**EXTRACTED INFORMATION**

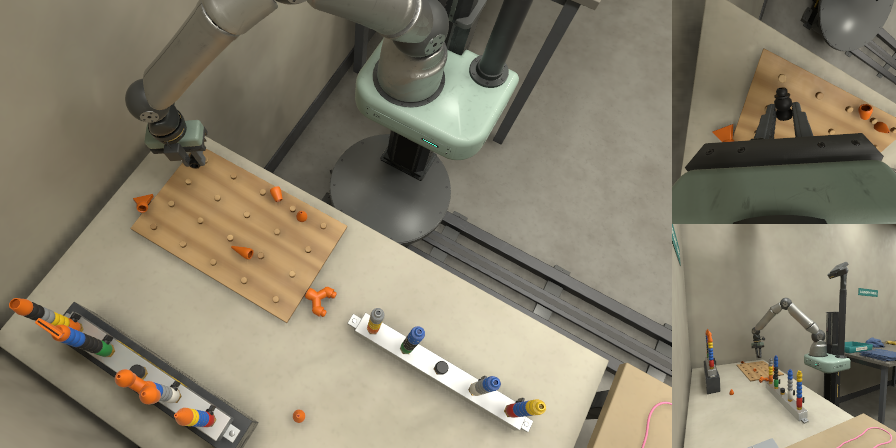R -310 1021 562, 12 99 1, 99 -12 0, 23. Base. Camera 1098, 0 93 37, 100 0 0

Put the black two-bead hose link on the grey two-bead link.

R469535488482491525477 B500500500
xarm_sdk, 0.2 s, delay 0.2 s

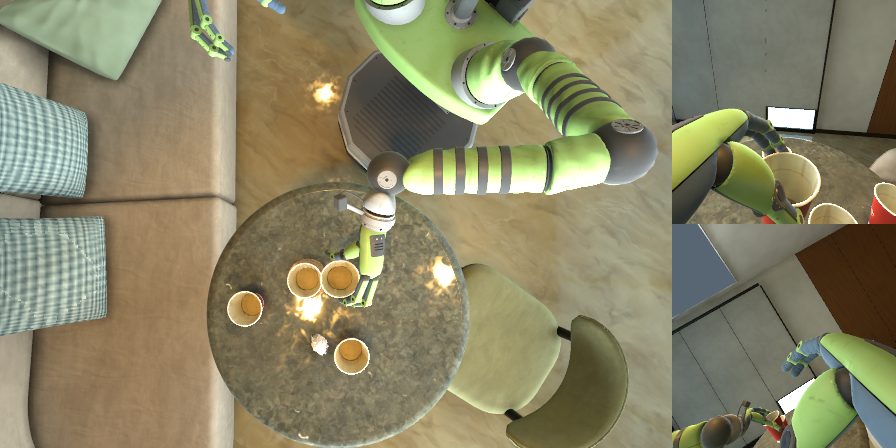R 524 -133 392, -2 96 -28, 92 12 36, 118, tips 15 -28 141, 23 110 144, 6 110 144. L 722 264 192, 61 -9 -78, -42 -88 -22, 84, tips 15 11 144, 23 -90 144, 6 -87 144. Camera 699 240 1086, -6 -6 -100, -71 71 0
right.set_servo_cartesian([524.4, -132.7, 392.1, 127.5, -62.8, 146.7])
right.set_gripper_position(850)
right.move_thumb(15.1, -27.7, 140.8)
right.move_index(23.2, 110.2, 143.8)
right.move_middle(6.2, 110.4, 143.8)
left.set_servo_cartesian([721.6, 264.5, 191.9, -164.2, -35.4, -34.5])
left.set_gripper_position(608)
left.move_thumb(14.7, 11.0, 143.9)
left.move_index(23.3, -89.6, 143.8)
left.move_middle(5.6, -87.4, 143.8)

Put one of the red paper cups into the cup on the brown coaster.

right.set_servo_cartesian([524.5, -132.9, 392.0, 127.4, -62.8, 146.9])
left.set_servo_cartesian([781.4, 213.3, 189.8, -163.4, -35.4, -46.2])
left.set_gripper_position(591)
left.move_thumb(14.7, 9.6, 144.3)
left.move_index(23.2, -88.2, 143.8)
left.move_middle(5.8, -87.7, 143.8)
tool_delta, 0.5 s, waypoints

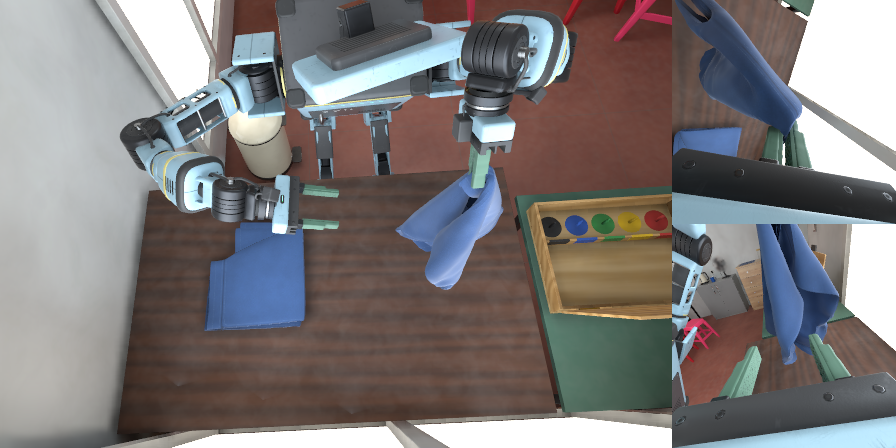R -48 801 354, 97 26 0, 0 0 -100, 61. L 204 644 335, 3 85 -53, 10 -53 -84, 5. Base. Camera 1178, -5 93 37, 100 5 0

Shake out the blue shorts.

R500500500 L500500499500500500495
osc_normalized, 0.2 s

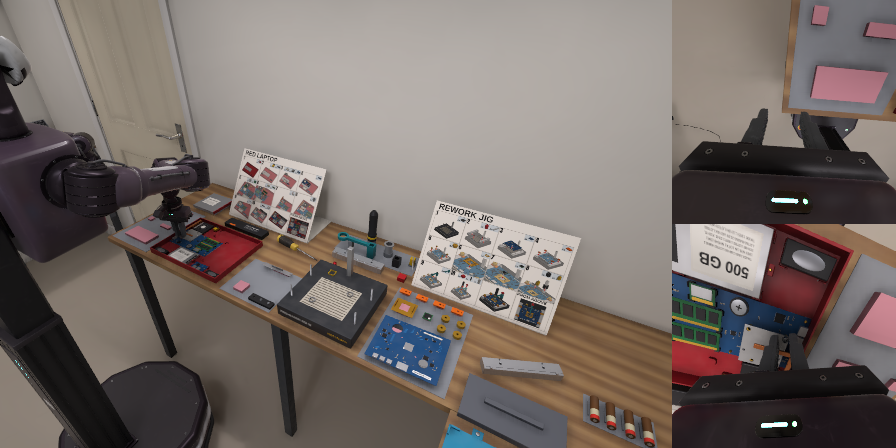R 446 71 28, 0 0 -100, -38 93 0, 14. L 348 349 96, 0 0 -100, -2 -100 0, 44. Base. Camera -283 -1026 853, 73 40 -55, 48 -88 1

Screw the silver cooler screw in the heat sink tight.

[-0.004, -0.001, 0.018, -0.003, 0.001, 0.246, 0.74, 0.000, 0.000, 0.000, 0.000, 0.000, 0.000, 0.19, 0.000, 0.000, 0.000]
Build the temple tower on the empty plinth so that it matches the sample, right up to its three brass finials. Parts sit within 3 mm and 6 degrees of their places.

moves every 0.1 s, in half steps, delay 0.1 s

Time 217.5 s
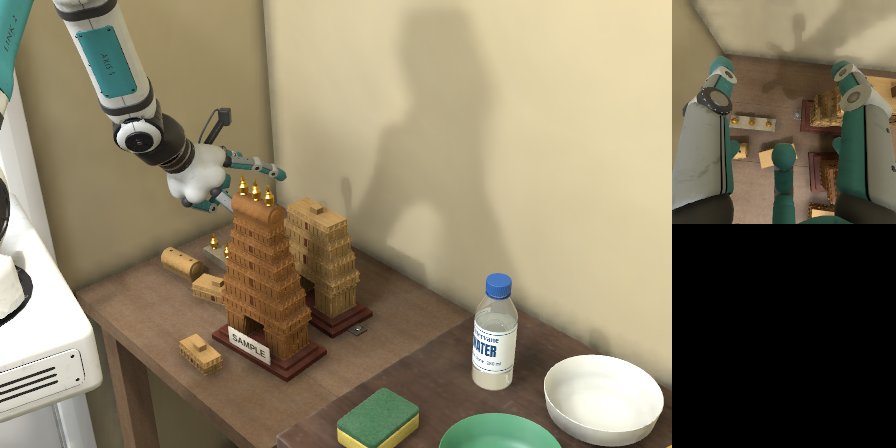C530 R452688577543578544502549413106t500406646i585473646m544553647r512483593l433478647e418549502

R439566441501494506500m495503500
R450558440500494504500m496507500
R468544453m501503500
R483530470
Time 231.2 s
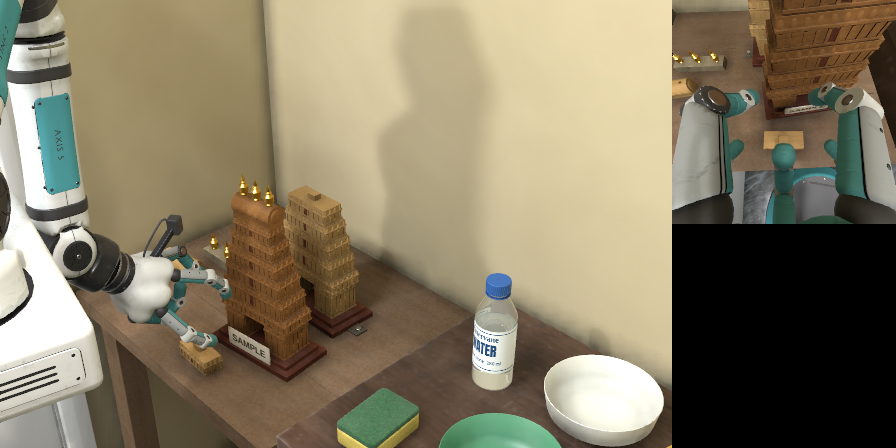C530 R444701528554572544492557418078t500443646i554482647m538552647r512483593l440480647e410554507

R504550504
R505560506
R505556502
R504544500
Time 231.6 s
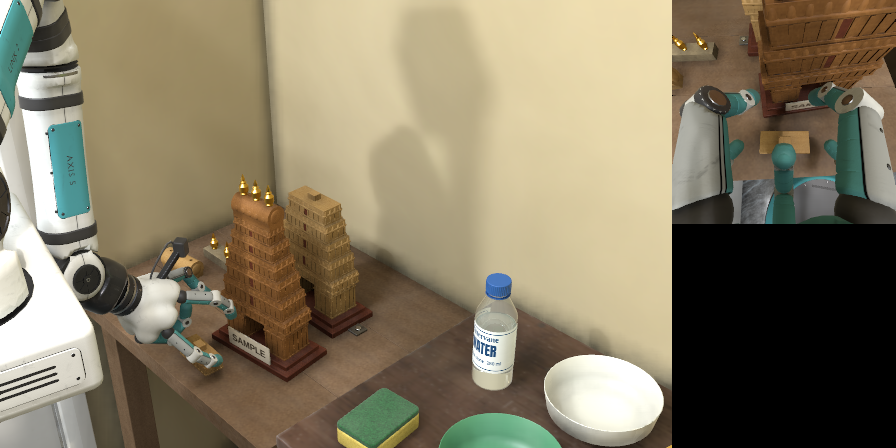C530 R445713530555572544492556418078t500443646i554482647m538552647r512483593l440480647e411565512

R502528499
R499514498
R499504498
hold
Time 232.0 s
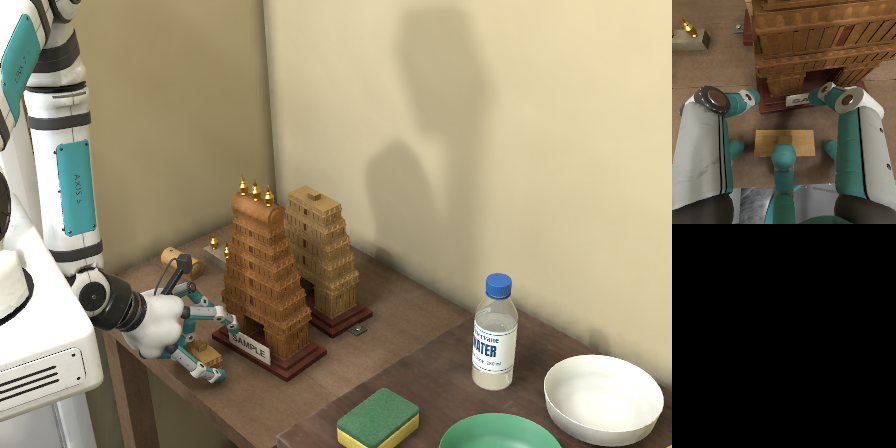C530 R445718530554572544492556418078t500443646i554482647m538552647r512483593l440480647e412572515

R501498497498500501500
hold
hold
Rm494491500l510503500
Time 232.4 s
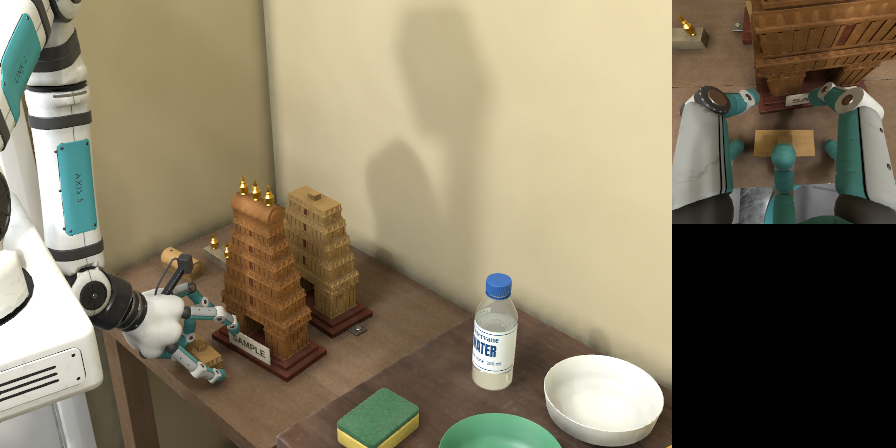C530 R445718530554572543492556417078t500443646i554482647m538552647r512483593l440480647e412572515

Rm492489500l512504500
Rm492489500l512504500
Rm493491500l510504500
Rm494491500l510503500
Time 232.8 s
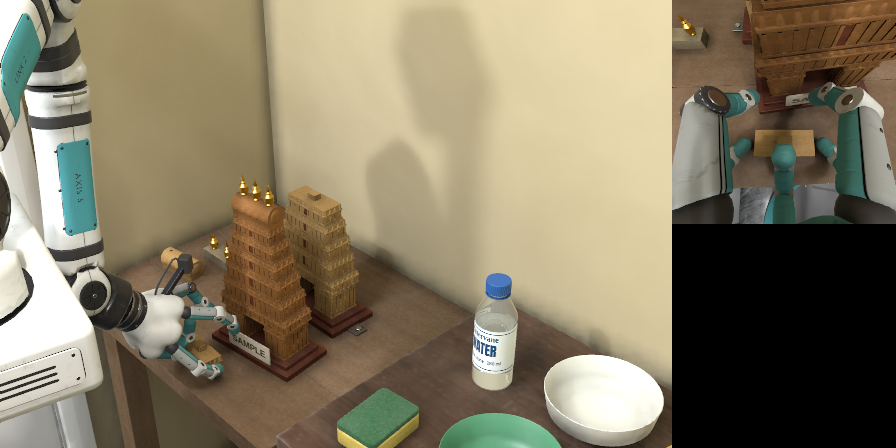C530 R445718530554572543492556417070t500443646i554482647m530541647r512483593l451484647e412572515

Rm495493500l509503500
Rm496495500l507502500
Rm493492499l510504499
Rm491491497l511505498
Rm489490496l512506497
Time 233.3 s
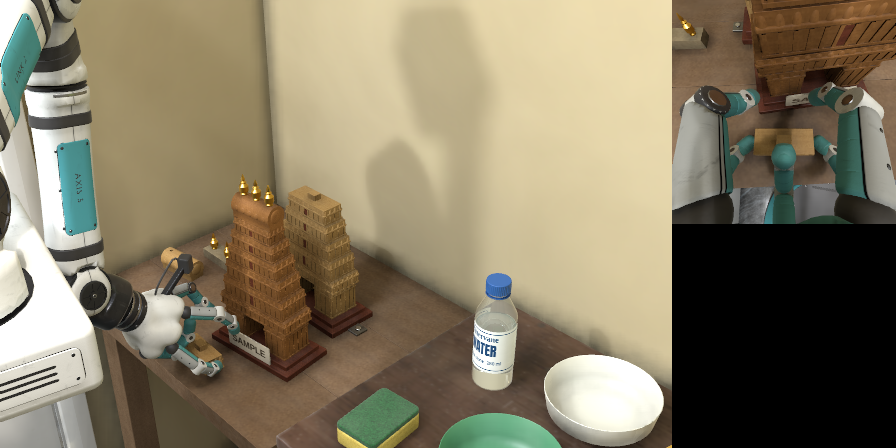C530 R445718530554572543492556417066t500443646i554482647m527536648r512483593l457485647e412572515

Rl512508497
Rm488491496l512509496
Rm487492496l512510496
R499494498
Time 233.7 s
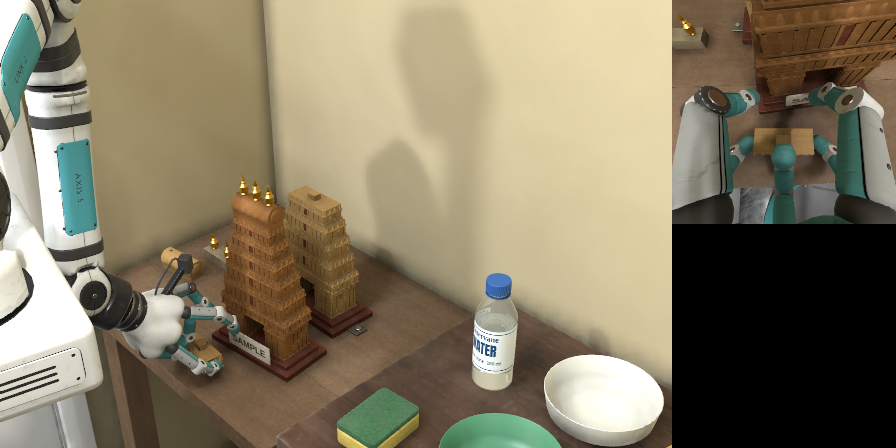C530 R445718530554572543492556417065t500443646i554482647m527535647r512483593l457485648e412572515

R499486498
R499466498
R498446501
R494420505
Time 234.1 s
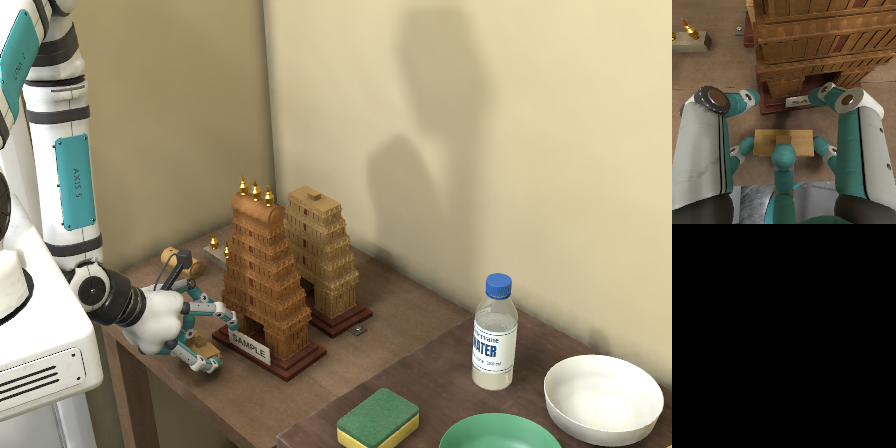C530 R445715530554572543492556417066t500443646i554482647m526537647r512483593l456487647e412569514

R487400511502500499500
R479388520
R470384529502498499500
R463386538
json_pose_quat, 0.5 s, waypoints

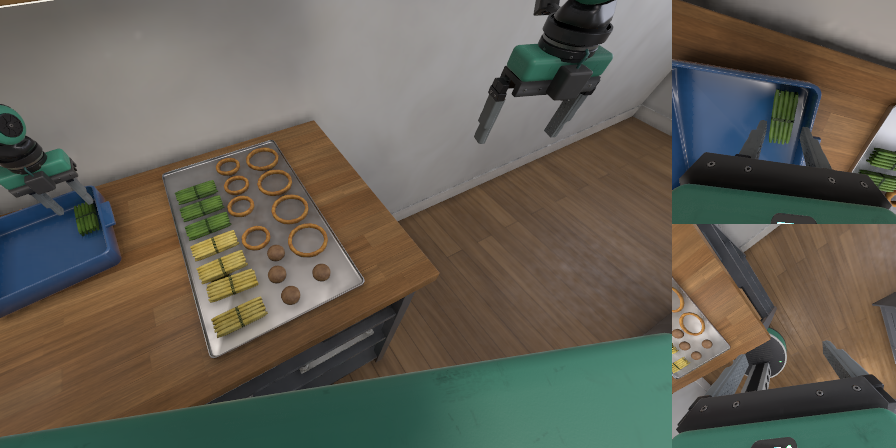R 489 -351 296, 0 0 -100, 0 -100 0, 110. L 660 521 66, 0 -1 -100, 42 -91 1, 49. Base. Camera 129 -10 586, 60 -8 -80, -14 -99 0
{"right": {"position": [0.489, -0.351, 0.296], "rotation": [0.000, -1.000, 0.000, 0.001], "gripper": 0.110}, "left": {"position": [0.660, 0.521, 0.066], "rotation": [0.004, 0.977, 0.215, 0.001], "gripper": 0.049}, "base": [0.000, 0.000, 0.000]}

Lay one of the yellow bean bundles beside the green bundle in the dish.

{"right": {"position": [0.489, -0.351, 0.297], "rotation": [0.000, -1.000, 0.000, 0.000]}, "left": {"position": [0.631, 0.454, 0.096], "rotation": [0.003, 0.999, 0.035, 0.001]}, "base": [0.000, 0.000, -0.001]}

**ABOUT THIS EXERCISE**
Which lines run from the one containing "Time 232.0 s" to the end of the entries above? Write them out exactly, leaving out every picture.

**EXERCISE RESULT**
Time 232.0 s
C530 R445718530554572544492556418078t500443646i554482647m538552647r512483593l440480647e412572515

R501498497498500501500
hold
hold
Rm494491500l510503500
Time 232.4 s
C530 R445718530554572543492556417078t500443646i554482647m538552647r512483593l440480647e412572515

Rm492489500l512504500
Rm492489500l512504500
Rm493491500l510504500
Rm494491500l510503500
Time 232.8 s
C530 R445718530554572543492556417070t500443646i554482647m530541647r512483593l451484647e412572515

Rm495493500l509503500
Rm496495500l507502500
Rm493492499l510504499
Rm491491497l511505498
Rm489490496l512506497
Time 233.3 s
C530 R445718530554572543492556417066t500443646i554482647m527536648r512483593l457485647e412572515

Rl512508497
Rm488491496l512509496
Rm487492496l512510496
R499494498
Time 233.7 s
C530 R445718530554572543492556417065t500443646i554482647m527535647r512483593l457485648e412572515

R499486498
R499466498
R498446501
R494420505
Time 234.1 s
C530 R445715530554572543492556417066t500443646i554482647m526537647r512483593l456487647e412569514

R487400511502500499500
R479388520
R470384529502498499500
R463386538
json_pose_quat, 0.5 s, waypoints

R 489 -351 296, 0 0 -100, 0 -100 0, 110. L 660 521 66, 0 -1 -100, 42 -91 1, 49. Base. Camera 129 -10 586, 60 -8 -80, -14 -99 0
{"right": {"position": [0.489, -0.351, 0.296], "rotation": [0.000, -1.000, 0.000, 0.001], "gripper": 0.110}, "left": {"position": [0.660, 0.521, 0.066], "rotation": [0.004, 0.977, 0.215, 0.001], "gripper": 0.049}, "base": [0.000, 0.000, 0.000]}

Lay one of the yellow bean bundles beside the green bundle in the dish.

{"right": {"position": [0.489, -0.351, 0.297], "rotation": [0.000, -1.000, 0.000, 0.000]}, "left": {"position": [0.631, 0.454, 0.096], "rotation": [0.003, 0.999, 0.035, 0.001]}, "base": [0.000, 0.000, -0.001]}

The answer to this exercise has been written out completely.